Chemistry: analytical and immunological testing – Geochemical – geological – or geothermal exploration – For petroleum oils or carbonaceous minerals
Reexamination Certificate
1999-07-23
2001-11-20
Warden, Jill (Department: 1743)
Chemistry: analytical and immunological testing
Geochemical, geological, or geothermal exploration
For petroleum oils or carbonaceous minerals
C436S025000, C436S026000, C436S028000, C436S029000
Reexamination Certificate
active
06319717
ABSTRACT:
BACKGROUND OF THE INVENTION
Acreage to undergo surface coal mining requires a permit to ensure that mining will not create an environmental waste drainage problem. The site must be tested using an acid-base accounting (ABA) method for prediction of post mining water quality. Current methods may overestimate the potential acidity or alkalinity depending on the components present in the overburden. Needs exist for the development of an improved ABA method for analysis of coal mine overburden. U.S. Pat. Nos. 5,204,270 and 5,285,071 are incorporated herein by reference.
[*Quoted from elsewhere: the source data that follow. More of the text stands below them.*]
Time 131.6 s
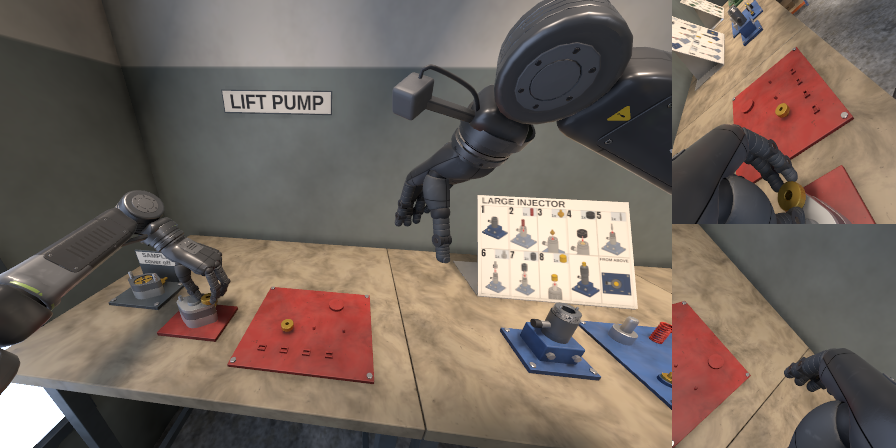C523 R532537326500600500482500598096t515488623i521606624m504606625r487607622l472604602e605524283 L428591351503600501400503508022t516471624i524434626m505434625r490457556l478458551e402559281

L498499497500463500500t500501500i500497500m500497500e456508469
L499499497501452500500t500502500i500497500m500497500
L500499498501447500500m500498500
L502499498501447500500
The existing methods compare total potential acidity and alkalinity. If the comparison shows an expected acid drainage, the mine is not permitted to be established.
The current acid accounting method involves prediction of total acidity based on analysis of the total sulfur content and assumes that all sulfur will be converted to sulfate with a corresponding production of acid.
The present base accounting method involves prediction of total alkalinity based on analysis of total carbonate and assumes that the neutralizing effect of all carbonates will be realized.
Recent work has been completed to compare “improved” variations of wet chemical back titration methods to obtain a neutralization potential for mine overburdens. These methods were evaluated in a recent journal article “Neutralization Potential of Overburden Samples Containing Siderite” by J. Skousen et al. in the Journal of Environmental Quality, Volume 26, no. 3, May-June, 1997 which compared the results of 31 samples all analyzed by three different laboratories. The methods include (1) the Sobek method, (2) a method where the sample is boiled for 5 minutes, (3) a method similar to (2) but includes a filter step and treatment with hydrogen peroxide before back titration, and (4) a modified Sobek method that includes the addition of hydrogen peroxide after the first hand titration. The results showed wide variation in neutralization potential among the four methods used and among the three laboratories producing the results. Clearly, a better method is required and will be welcomed by the agencies requiring these tests.
All sulfur forms in overburden do not contribute to acidity upon weathering. Predicting acidity based on the total sulfur content may result in a higher value than the real acidity, denial of many mining permits, and the loss of jobs.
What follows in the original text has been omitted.